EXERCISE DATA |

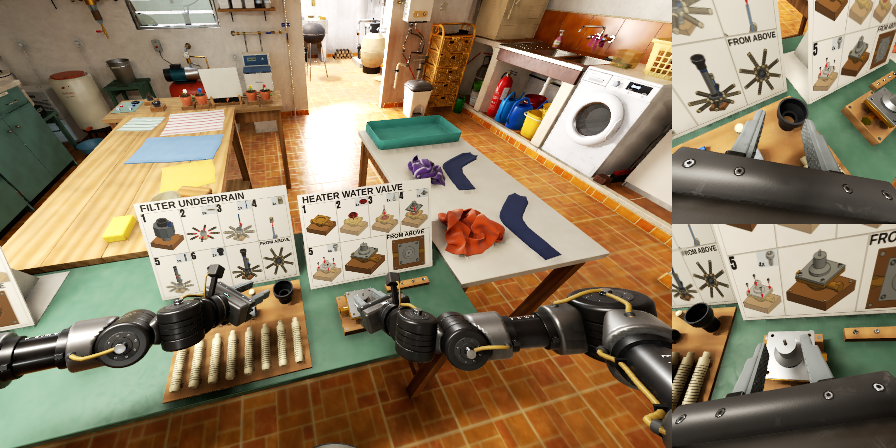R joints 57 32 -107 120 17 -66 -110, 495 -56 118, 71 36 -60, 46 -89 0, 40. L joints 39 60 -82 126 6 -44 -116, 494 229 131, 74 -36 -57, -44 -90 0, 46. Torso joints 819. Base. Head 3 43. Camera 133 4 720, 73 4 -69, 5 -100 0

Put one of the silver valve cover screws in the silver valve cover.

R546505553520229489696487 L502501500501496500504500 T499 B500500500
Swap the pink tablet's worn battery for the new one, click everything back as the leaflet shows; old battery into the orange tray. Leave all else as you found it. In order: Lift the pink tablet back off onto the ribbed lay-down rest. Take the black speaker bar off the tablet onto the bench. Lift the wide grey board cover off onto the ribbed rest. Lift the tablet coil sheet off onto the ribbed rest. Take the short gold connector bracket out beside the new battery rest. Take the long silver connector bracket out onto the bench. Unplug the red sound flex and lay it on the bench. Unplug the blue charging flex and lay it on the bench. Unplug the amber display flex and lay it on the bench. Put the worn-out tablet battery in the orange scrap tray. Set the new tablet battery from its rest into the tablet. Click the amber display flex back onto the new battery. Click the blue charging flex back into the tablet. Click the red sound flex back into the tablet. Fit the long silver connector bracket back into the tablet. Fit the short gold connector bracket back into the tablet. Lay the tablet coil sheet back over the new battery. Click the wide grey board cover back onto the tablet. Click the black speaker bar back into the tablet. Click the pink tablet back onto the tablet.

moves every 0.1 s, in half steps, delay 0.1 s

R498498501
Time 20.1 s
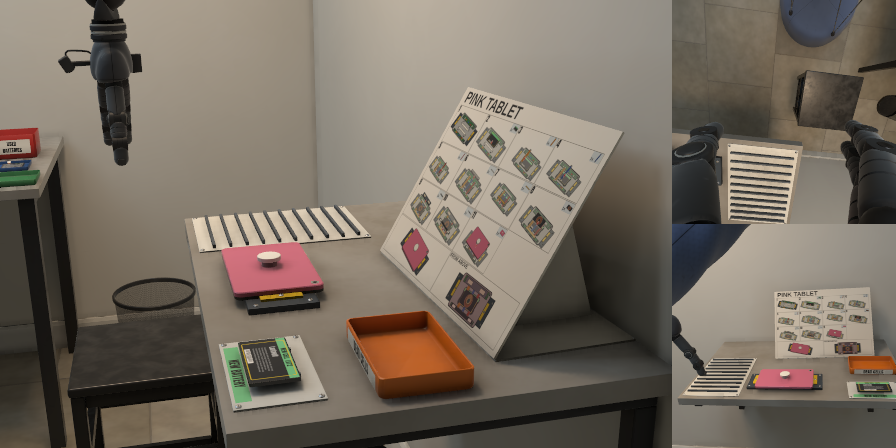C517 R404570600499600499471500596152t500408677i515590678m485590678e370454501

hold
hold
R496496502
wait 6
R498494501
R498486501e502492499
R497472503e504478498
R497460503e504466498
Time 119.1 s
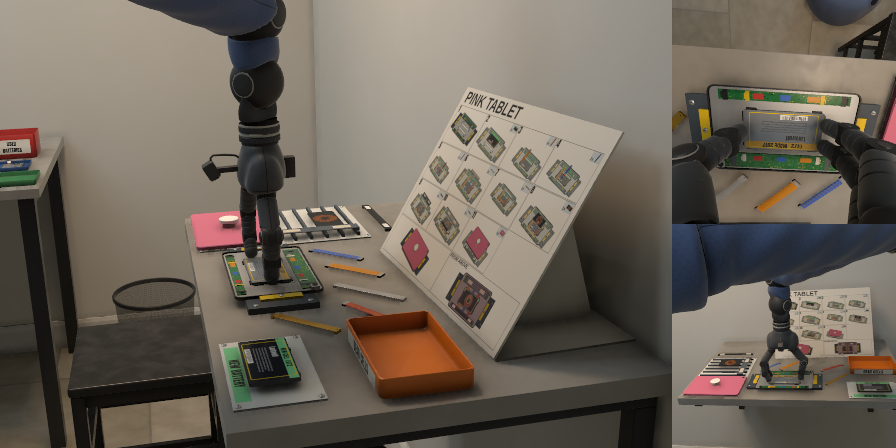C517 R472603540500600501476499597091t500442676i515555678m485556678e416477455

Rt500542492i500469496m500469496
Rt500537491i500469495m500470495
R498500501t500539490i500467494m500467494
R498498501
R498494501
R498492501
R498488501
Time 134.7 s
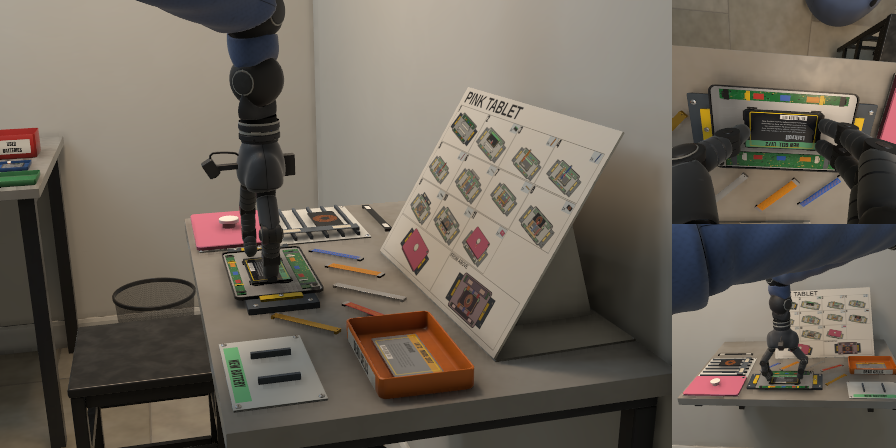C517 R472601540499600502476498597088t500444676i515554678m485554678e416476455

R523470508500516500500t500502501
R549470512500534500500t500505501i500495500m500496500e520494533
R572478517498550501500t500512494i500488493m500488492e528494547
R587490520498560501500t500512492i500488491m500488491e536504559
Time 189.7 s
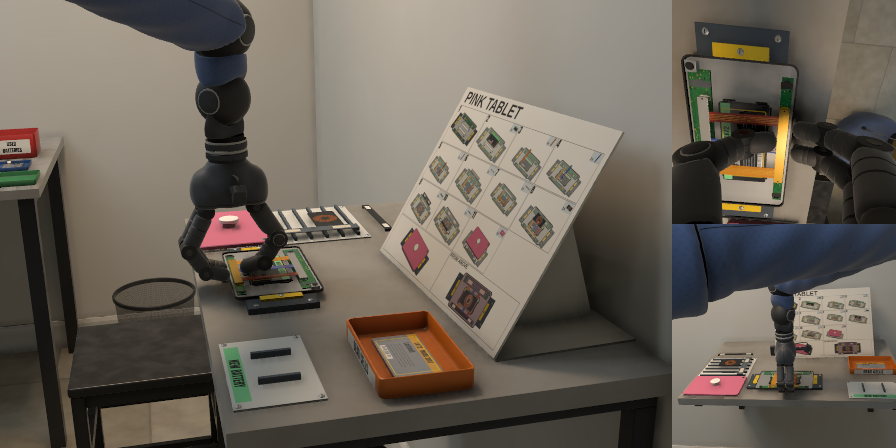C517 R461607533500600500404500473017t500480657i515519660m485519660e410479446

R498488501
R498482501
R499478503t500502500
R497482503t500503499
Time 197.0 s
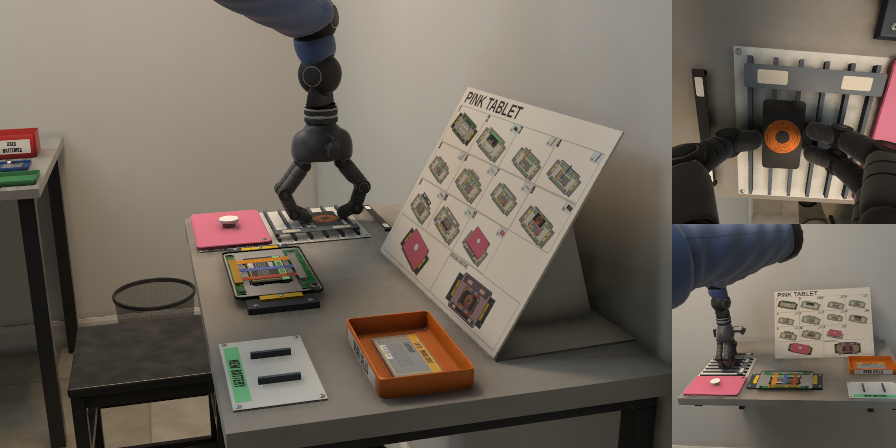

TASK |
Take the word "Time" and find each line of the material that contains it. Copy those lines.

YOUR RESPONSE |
Time 20.1 s
Time 119.1 s
Time 134.7 s
Time 189.7 s
Time 197.0 s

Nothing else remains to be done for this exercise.